Start with a 1977 conversation between Nicholas Kaldor, the Cambridge economist, and his Colombian counterpart, Diego Pizano.
Kaldor asserts: “There is never a Pareto-optimal allocation of resources. There can never be one because the world is in a state of disequilibrium; new technologies keep appearing and it is not sensible to assume a timeless steady-state” (Pizano 2009, 51). Pizano counters by saying the concept of opportunity costs still made sense, even when market conditions are dynamic and unstable. But Kaldor insists,
Well, I would accept that there are some legitimate uses of the concept of opportunity cost and it is natural that in my battle against [General Equilibrium Systems] I have concentrated on the illegitimate ones. Economics can only be seen as a medium for the “allocation of scarce means between alternative uses” in the consideration of short run problems where the framework of social organization and the distribution of available resources can be treated as given as heritage of the past, and current decisions on future developments have no impact whatsoever. (Ibid, 52)
Consider the scorpion’s sting in the last clause. Even if one admitted uncertainty into the present as a function of the past, a dollar spent now on this option in light of that current alternative could still have no impact on the allocation of resources for a future that is ahead of us.

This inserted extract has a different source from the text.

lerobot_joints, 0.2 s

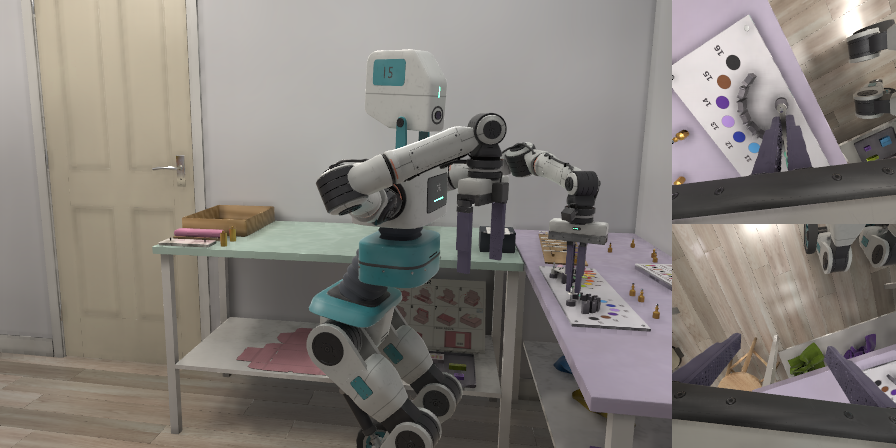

Why? Because markets generate resources and options, not just allocate pre-existing resources over pre-existing alternatives. “Economic theory went astray,” Kaldor added, “when theoreticians focused their attention on the allocative functions of markets to the exclusive of their creative functions, which are far more important since they serve as a instrument for transmitting economic changes” (Ibid, 52).
Source
Pizano, D. 2009. Conversations with Great Economists. New York: Jorge Pinto.